Des militants américains dénonçant le génocide chrétien au Nigeria affirment que la violence djihadiste est motivée en partie par un effort pour asservir les femmes et les filles.

« La plupart des individus capturés par Boko Haram jihadiste les jeunes femmes et les filles prises par la force et la traite comme concubines esclaves, » le Comité à Free Slaves du Nigeria (CFNS) a dit une déclaration .

Les membres du CFNS ont manifesté contre la pratique autour d’un panneau d’affichage au centre-ville d’Omaha, Nebraska, le 5 juin.

« Ils subissent des abus et des mauvais traitements horribles. Un exemple d’une de ces victimes est affiché sur le panneau d’affichage : il s’agit de Leah Sharibu , 18 ans , kidnappée dans son école à Dapchi, au Nigeria, en 2018 », a déclaré l’organisateur de l’événement Stephen Enada à Epoch Times.
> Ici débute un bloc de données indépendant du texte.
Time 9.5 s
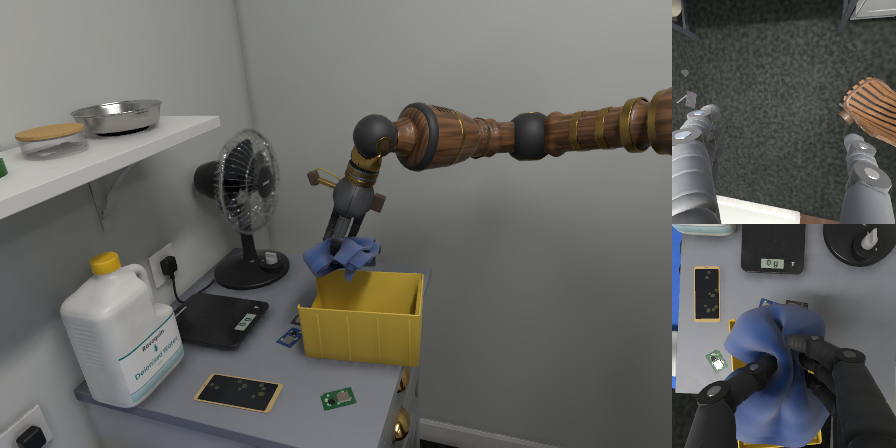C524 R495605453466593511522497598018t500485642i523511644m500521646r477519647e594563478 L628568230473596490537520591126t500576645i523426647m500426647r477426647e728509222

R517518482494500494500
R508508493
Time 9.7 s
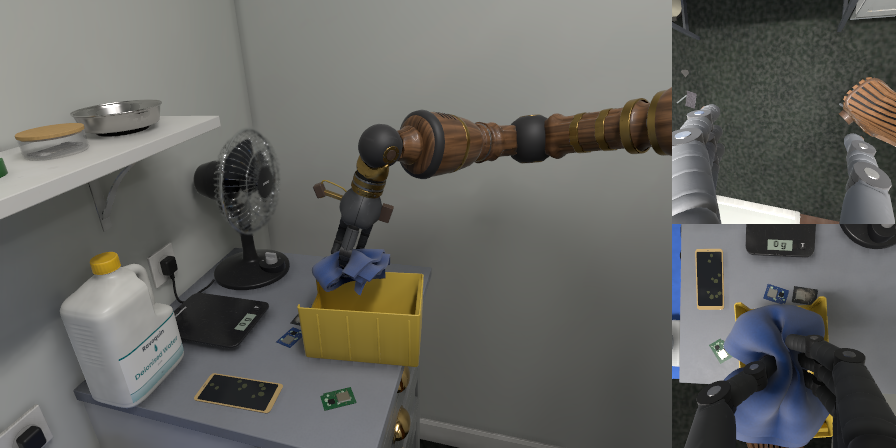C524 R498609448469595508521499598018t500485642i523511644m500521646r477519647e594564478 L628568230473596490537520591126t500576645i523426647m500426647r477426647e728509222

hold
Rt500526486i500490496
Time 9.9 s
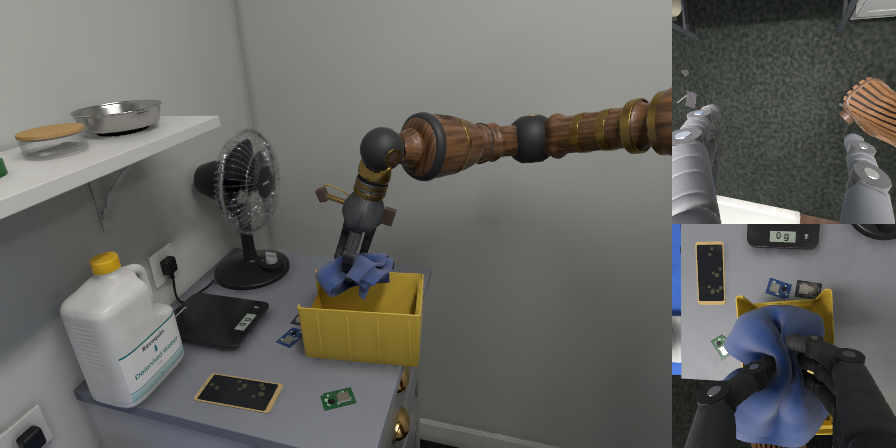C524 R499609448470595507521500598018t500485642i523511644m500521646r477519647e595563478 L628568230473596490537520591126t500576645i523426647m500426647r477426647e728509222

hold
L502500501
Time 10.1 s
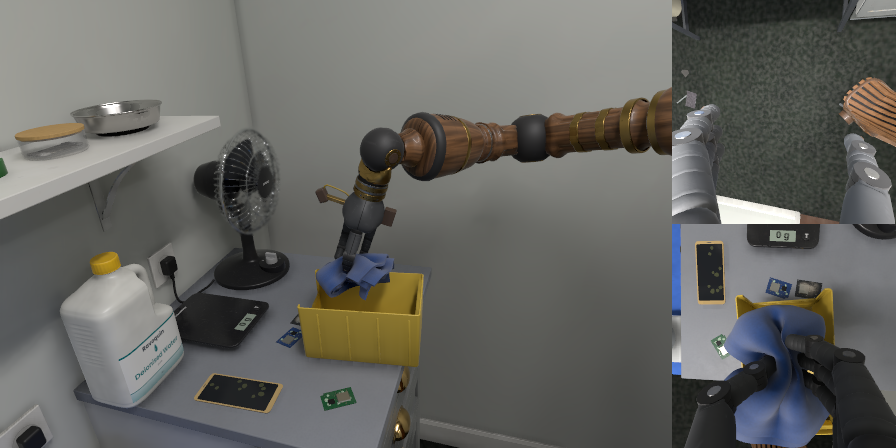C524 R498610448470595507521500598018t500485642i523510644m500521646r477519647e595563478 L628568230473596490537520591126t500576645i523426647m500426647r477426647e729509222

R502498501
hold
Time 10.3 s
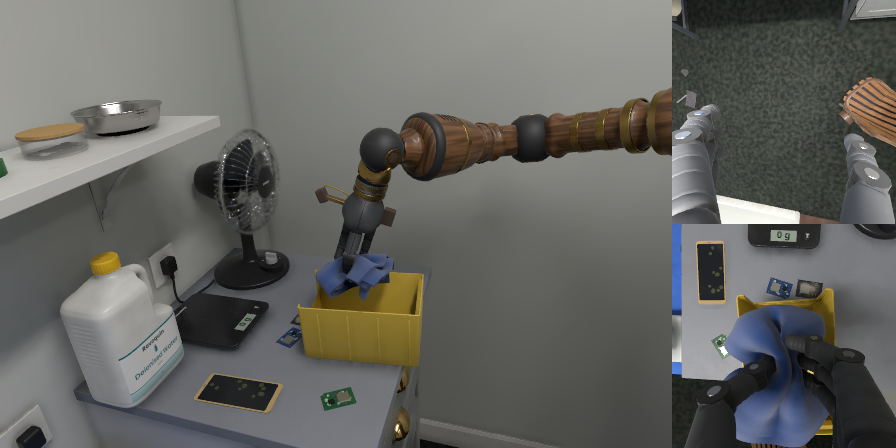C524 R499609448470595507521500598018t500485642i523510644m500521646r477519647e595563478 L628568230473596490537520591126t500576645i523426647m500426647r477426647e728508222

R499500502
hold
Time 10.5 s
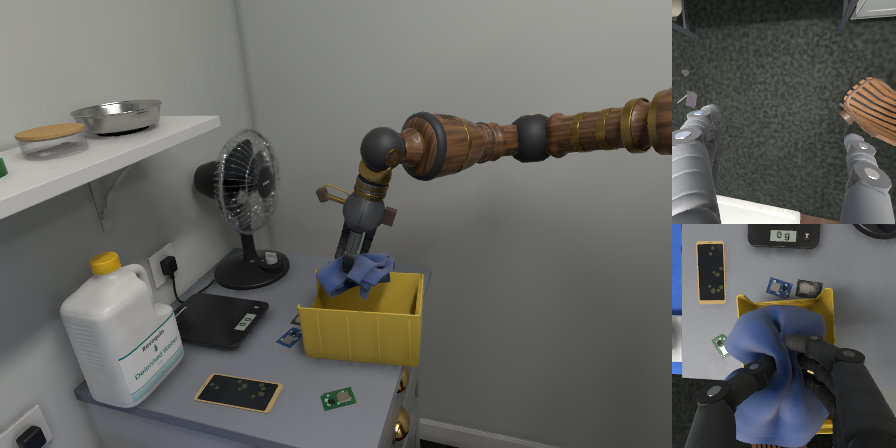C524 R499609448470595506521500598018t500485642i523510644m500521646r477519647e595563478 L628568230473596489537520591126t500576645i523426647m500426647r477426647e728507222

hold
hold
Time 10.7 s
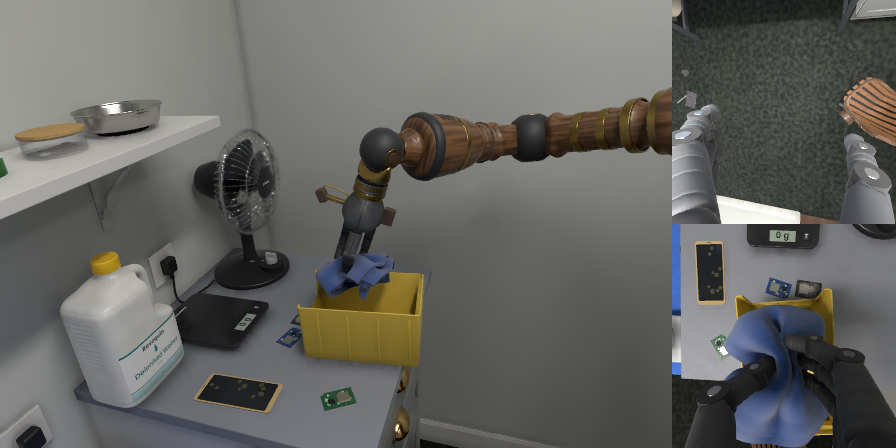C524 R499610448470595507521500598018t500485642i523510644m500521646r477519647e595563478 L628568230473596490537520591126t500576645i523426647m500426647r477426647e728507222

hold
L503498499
Parce que Sharibu a refusé de renoncer à sa foi chrétienne, elle a été condamnée à l’esclavage à vie et serait toujours en captivité dans le nord-est du Nigeria, selon la Fondation Leah à Dapchi. Le CFNS a fait la même affirmation lors d’une manifestation au centre-ville de Minneapolis, Minnesota, en mai.

Le gouverneur Sani Bello de l’État du Niger a fait référence à la prise d’esclaves et à l’esclavage sexuel le 26 avril, lorsqu’il a déclaré à Channels TV que l’insurrection connue sous le nom de Boko Haram avait capturé la ville de Shiroro.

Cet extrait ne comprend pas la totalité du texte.